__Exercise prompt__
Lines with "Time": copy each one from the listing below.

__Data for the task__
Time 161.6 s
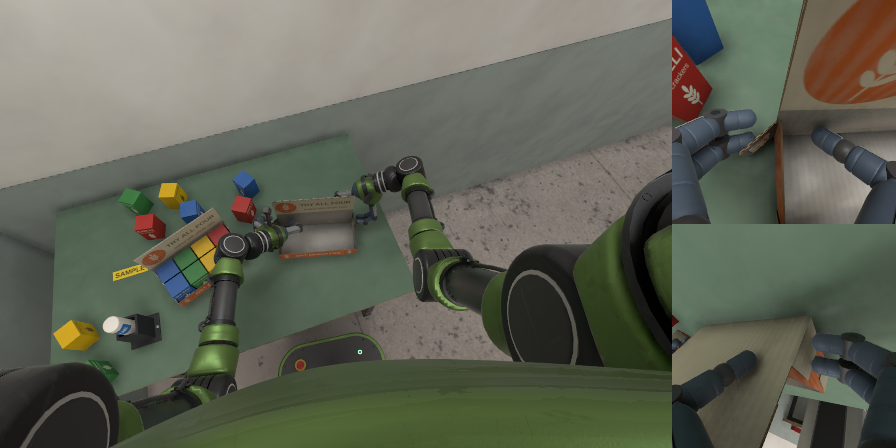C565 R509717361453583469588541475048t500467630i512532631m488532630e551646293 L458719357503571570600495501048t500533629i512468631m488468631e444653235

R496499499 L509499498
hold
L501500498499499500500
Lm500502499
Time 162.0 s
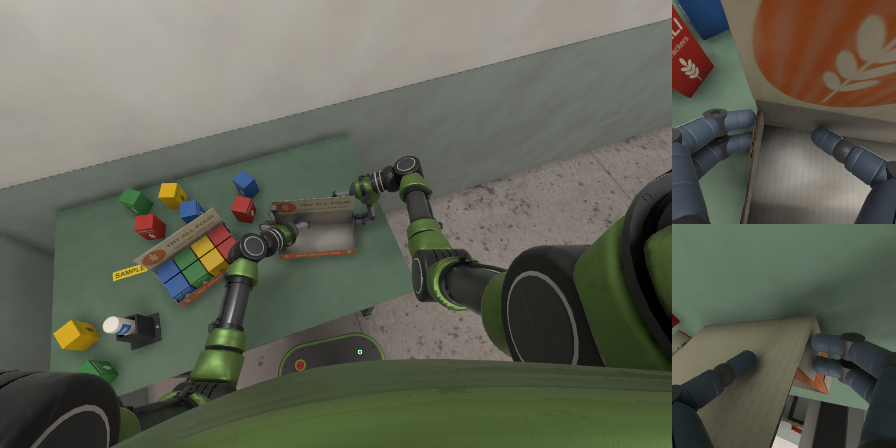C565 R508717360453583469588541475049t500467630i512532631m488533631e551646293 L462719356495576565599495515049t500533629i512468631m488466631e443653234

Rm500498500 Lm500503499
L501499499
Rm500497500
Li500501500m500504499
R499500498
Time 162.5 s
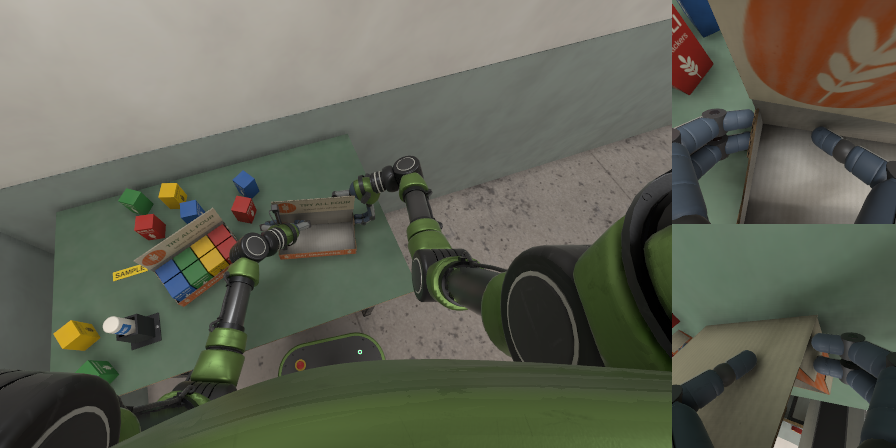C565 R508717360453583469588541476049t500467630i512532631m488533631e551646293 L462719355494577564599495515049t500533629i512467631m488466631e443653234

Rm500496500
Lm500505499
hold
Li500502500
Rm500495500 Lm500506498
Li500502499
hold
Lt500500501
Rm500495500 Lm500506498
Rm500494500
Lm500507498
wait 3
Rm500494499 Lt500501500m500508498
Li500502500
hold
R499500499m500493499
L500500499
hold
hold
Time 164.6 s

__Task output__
Time 161.6 s
Time 162.0 s
Time 162.5 s
Time 164.6 s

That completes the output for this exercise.